As Baisheng Securities began buying massive amounts of Cangjiang Industries stock, its share price immediately soared. Within moments, traders saw the price jump from just over a 1% gain to 3%, then 5%, and soon it was trading above HK$17.
The sudden surge naturally drew the attention of many investors. But because the rise was too fast, most retail traders didn't have time to react—only those who already held shares before the jump managed to catch the wave.
Once the price exceeded HK$17, it stopped climbing sharply. Baisheng Securities halted its buying spree, letting the market take over. Without the firm's heavy purchases to support it, the price began to pull back slightly for adjustment.
Baisheng's goal wasn't to pump the stock but to accumulate it. So, after pausing for five minutes—just long enough for some investors to sell when the price dipped below HK$17—they resumed buying in bulk, sweeping up the new supply.
Again, the stock price surged upward.
After two strong rallies, Cangjiang Industries had drawn the attention of both retail investors and institutional players. Most institutions, however, chose not to jump in immediately—only a few, sensing opportunity, bought small amounts.
Their hesitation was understandable. The stock was nearing a 10% daily gain, trading around HK$18, a psychologically heavy resistance level. Many expected profit-taking to start soon. If the big buyer couldn't sustain the price, anyone buying now might end up trapped at the top.
Baisheng Securities deliberately avoided pushing the price past HK$18. Since their purpose was accumulation, not speculation, they stopped just short of that threshold, letting the market cool off again.
As the stock began to decline from its peak, plenty of small investors decided to cash out. A 10% rise was already impressive—Hong Kong stocks had no official daily limit like mainland markets, but seeing a stock double in one day was practically unheard of. Even a 30% gain was considered an extraordinary move.
With the upside appearing limited, locking in profits was the wise choice.
As the price corrected downward, Baisheng Securities quietly began buying the dips, taking in shares slowly to avoid sparking another rebound. This steady absorption kept the price from crashing, instead forming a gentle, oscillating downtrend—making it easy for retail investors to sell at decent prices.
Watching the steady decline, most retail traders—already sitting on profits—chose to sell. Only a few stubborn ones held on, hoping for another rally.
Institutions, however, saw through the pattern. The controlled decline and steady buying meant there was strong accumulation happening beneath the surface. Without deep-pocketed buyers absorbing the sales, the earlier surge would have crashed into a rollercoaster of volatility.
So while the retail crowd exited, institutions began quietly stepping in. Some were bold and bought immediately; others waited for a slightly lower entry.
"Mr. Lin, Manager," a staff member from the trading floor entered the VIP room. "Large orders are starting to come in from other institutions."
"How much have we bought so far?" asked An Yuan.
"Roughly 1.1 million shares," the staffer replied. "Our average price is about HK$17.2, totaling around HK$19 million. Most of our purchases were above HK$17, which pushed up the average."
An Yuan looked to Lin Baicheng for instructions.
Lin nodded. "We already hold about 14.5% of the company. Our target is 20%, so we need roughly another 1 million shares. Since institutions are starting to enter, follow our plan—buy aggressively at HK$18. Sweep up everything below that. Let the others chase above HK$18."
"Yes, Mr. Lin."
Orders were dispatched across the four trading halls, and Baisheng Securities' traders began aggressively buying at HK$18. Within moments, Cangjiang Industries' price shot above the HK$18 mark.

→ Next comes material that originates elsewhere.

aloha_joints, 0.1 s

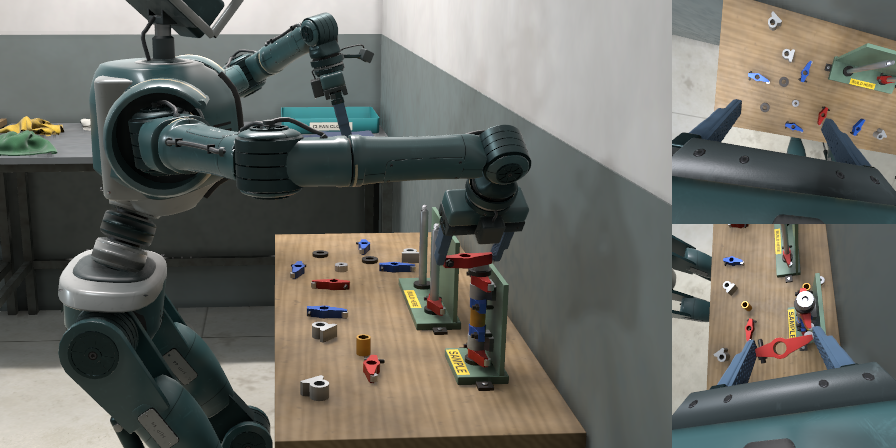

Then Baisheng stopped pushing higher and instead placed massive buy orders right at HK$18, absorbing any shares offered at that level but refusing to chase higher.
"Mr. Lin, Manager," the staffer reported minutes later, "we've just bought about 800,000 shares around HK$18. There's still a heavy wall of sell orders at this level—around HK$7 million worth."
"So that's roughly 1.9 million shares total," Lin said, satisfied. "We're close to our goal. Keep buying at HK$18, but don't waste capital driving it higher. If we can hit 20% ownership, great; if not, being close is good enough."
He paused, then added, "However, don't let the price fall below HK$18. Keep HK$50 million ready for support. If sell orders exceed that, don't intervene—let it drop. Just report to me immediately."
In Lin's previous life, Cangjiang Industries had grown into a company worth more than HK$200 billion, but that didn't mean it was a top-tier firm right now. The company still lacked significant land holdings, so its real value wasn't that high yet.
And now that Lin himself had re-entered this world, it was uncertain whether Li Jiacheng could still acquire Hutchison Whampoa or enjoy the same smooth rise as before.
Given that, Lin refused to overvalue Cangjiang. Paying a 10–20% premium was fine—but 50% or double? That would be foolish.